The equivalent measure in radians is \( \frac{1}{3} \pi \)

$$ \alpha_{rad} = \alpha ° \cdot \frac{ \pi }{ 180° } $$

$$ \alpha_{rad} = 60° \cdot \frac{ \pi }{ 180° } $$

$$ \alpha_{rad} = \frac{ 1 }{ 3 } \pi $$

Example 2

Consider an angle measuring \( \frac{2}{3} \pi \) radians

$$ \alpha = \frac{2}{3} \pi \ rad $$

The equivalent measure in degrees is 120°

$$ \alpha ° = \alpha_{rad} \cdot \frac{180°}{ \pi } $$

$$ \alpha ° = \frac{2}{3} \pi \cdot \frac{180°}{ \pi } $$

$$ \alpha ° = \frac{2}{3} \cdot 180° $$

$$ \alpha ° = 120° $$

The Proof

To demonstrate the conversion formulas between degrees and radians, note that an angle in degrees is to an angle in radians as a full circle (360°) is to 2π radians.

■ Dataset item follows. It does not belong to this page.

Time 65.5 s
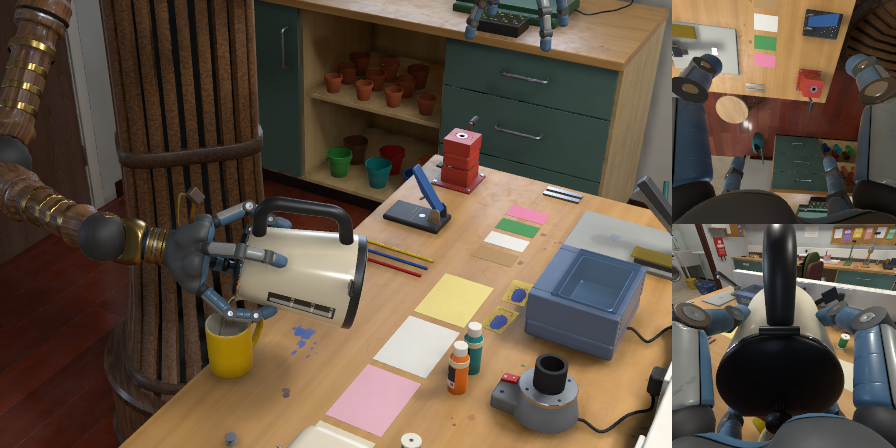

$$ \alpha ° \ : \ \alpha_{rad} = 360° \ : \ 2 \pi $$

Therefore,

$$ \frac{ \alpha ° }{ \alpha_{rad} } = \frac{ 360° }{ 2 \pi } $$

Simplifying,

$$ \frac{ \alpha ° }{ \alpha_{rad} } = \frac{ 180° }{ \pi } $$

By isolating the angle in degrees, we obtain the first formula:

$$ \alpha ° = \alpha_{rad} \cdot \frac{ 180° }{ \pi } $$

By isolating the angle in radians, we obtain the second formula:

$$ \alpha_{rad} = \alpha ° \cdot \frac{ \pi }{ 180° } $$

And that's how it's done.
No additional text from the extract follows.